There was evidence reasonably sufficient, if believed, to warrant the inference of a conspiracy, and it was properly left to the jury to pass upon its sufficiency. S. v. Matthews, 80 N.C. 417; S. v. Patterson,78 N.C. 470. Meantime, it was the province of the court, upon hearing it, to decide that it rendered competent not only proof of the acts done in pursuance of the common design by a coconspirator, even though not on trial (S. v. George, 29 N.C. 321), but his declarations made after the entry of the defendants into the combination, and up to the time when the offense was committed. S. v. Anderson, 92 N.C. 732. When *Page 531 
the common design has been proved, the act of any one of the conspirators in furtherance of it may be shown by any competent evidence. S. v. George,supra. It is competent to show a criminal act by confession of a party as well as by means of direct proof by the testimony of others. While the declarations of Fisher as to the participation of the defendants, either in the purpose to commit the offense or the act of selling the policies, if made after the sale, would have been clearly inadmissible (S. v.
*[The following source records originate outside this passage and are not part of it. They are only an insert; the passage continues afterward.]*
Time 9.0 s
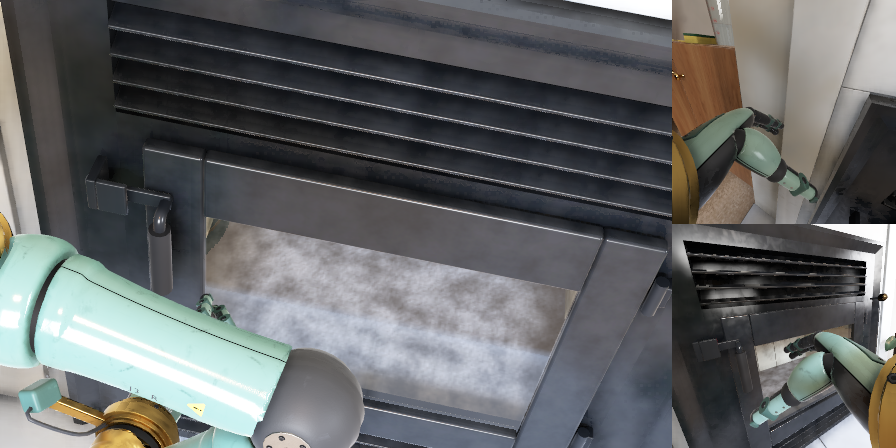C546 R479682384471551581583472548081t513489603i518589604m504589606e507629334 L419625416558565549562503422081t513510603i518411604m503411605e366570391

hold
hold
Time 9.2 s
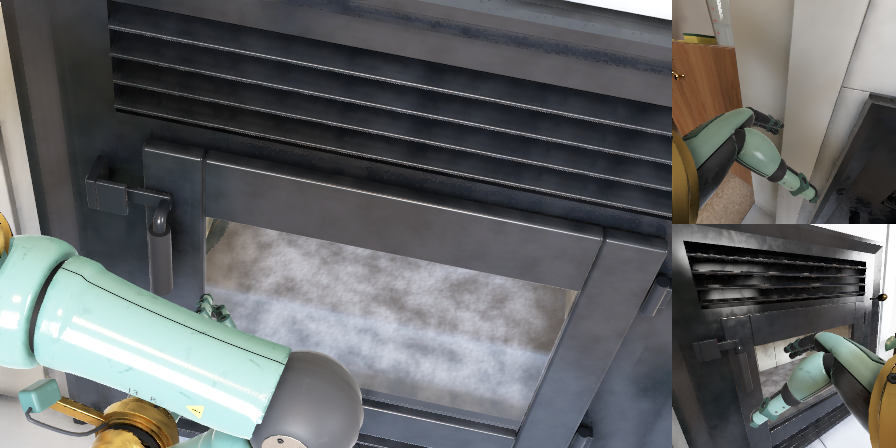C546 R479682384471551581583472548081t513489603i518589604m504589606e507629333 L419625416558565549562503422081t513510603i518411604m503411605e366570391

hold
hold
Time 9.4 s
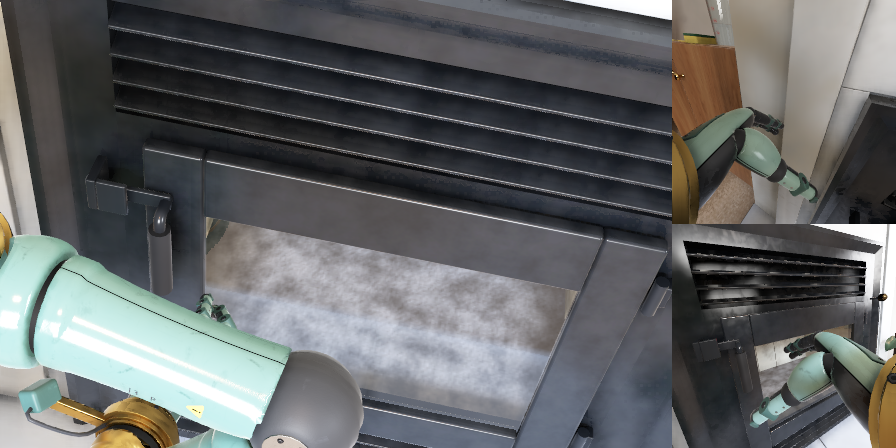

Dean,35 N.C. 63), the State was not precluded, after laying the foundation by showing the declarations of the defendants that he was their agent for that purpose, from proving his naked confession of the act of selling certain policies, as, according to the testimony of Parker, he had agreed to do, for the benefit of the defendants, and had subsequently attempted in his presence to do.
It has been held that for the purpose of proving the ownership     (849) of property by a corporation, when charged in an indictment, it is not necessary to produce the certificate of incorporation or a copy of it in the private acts published by the authority of the State, but that it is sufficient to show that the corporation carried on business under the corporate name set forth in the indictment. S. v. Grant,104 N.C. 908; S. v. R. R., 95 N.C. 602. But if it were conceded that the testimony of the witness Rippy, that the companies mentioned held themselves out as insurance companies, was insufficient, we hold that the certificates of incorporation were clearly competent under the rule laid down in Barcello v. Hapgood, 118 N.C. 712, 730. For the reasons given the judgment of the court below is affirmed.
AFFIRMED.
Cited: S. v. Noe, post, 850, 852; Clerk's Office v. Comrs., 121 N.C. 129;S. v. Register, 133 N.C. 749; S. v. Foster, 172 N.C. 963.